Тварь остановилась. Склонила голову набок, будто прислушиваясь. А потом — засмеялась. Смех был низкий, булькающий, выходящий из горла, которое никак не могло принадлежать молодой девушке.
— Ну что, — произнесла она голосом, в котором не осталось ничего человеческого, — помог тебе твой Христос? Ну, или хотя бы предатель Вешняк? Вы про плату совсем забыли? Надо напомнить! Вы платить кровью будете, пока она у вас не закончится!
Одним прыжком она оказалась рядом, прижала попа к стене могучей рукой, от которой в рясе тут же расползлось мокрое пятно. Лицо твари — прекрасное лицо княжны — исказилось, растянулось в жуткой усмешке, из-под губ показались клыки.
— Открой рот! — приказала она.
Отец Никанор открыл. Не от смелости — от ужаса, который парализовал волю, заставил подчиняться, как кролик подчиняется удаву. Тёплая струя потекла по его ногам, заливая рясу, но он даже не заметил.
Тварь замахнулась крестом — тем самым, медным, который поп пытался использовать против неё. Теперь этот крест должен был пригвоздить его к стене, как и предшественника.
И в этот миг руку твари перехватила чужая рука.
Вешняк стоял за её спиной. Как он вошёл — никто не видел. Просто возник из тени, будто всегда там был, и вцепился мёртвой хваткой в запястье существа. Лицо его было бледным, под глазами залегли тени, но взгляд — холодный, спокойный, без страха.
— Не тронь, — сказал он тихо. — Пусть поп ещё поживёт.
Тварь обернулась. Жёлтые глаза в упор посмотрели в синие.
— А, Вешняк, — прохрипела она. — Явился. И давно ты стал работать на князя? На потомка убийц? Лучше посмотри какая я теперь красивая? Она рванула на себе одежду и обнажила грудь.
— Ну как тебе дочь князя, нравится?
Вешняк оскалился.
Тварь рванулась, высвобождая руку, и обрушила на него удар крестом. Вешняк едва увернулся — метнулся в сторону, уходя от тяжёлой меди. Крест выбил искры из каменного пола.

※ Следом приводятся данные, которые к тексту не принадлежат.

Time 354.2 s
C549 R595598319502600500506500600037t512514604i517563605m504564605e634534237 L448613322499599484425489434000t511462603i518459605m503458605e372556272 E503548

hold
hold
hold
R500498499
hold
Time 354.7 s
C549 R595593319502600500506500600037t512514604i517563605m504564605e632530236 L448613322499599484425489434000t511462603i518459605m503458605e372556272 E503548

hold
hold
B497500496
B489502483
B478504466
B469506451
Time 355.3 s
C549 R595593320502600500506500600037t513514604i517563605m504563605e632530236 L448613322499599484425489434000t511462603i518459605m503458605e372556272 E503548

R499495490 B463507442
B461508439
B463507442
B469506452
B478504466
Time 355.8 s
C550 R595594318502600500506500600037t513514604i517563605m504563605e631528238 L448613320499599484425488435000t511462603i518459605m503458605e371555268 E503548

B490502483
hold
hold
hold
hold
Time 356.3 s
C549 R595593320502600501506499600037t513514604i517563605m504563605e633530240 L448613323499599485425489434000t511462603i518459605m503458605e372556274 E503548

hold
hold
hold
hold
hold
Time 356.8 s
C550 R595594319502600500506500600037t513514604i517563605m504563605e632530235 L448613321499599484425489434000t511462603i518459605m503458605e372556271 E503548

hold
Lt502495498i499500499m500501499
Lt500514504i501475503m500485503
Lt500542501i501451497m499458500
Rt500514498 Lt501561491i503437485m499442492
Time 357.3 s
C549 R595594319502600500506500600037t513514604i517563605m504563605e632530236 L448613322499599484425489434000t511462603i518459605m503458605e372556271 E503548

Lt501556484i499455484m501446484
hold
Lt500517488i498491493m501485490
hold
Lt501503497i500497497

— Не выйдет у тебя, — усмехнулась тварь, кивая на окно, где в прореху туч выглядывала полная луна.
Вешняк выхватил меч — тот самый, с серебряной сердцевиной, что столько раз выручал его в сечах с нечистью. Ударил наискось, целя в шею.
Лезвие скользнуло по коже, не оставив даже царапины. Тварь расхохоталась — булькающе, страшно.
— Глупый! — взревела она, бросаясь на него. — Это не работает!
Они схватились в центре церкви, среди опрокинутых подсвечников и растоптанных свечей. Тварь молотила его крестом, пыталась достать когтями, кусала — изо рта её, прекрасного рта княжны, торчали уже настоящие клыки, жёлтые, острые, в несколько рядов. Вешняк уворачивался, ставил блоки, бил в ответ, но чувствовал, что существо было неуязвимо для него.
В окна заглядывали люди. Те, кто не успел убежать или прибежал на крики, жались к стенам, крестились, выглядывали из-за углов. Видели, как в церкви, в пляшущем свете свечей, бьются двое — и один из них похож на княжну, но ведёт себя как зверь. Кто-то побежал в терем, звать дружину, кто-то просто стоял и смотрел, разинув рты, не в силах пошевелиться от страха.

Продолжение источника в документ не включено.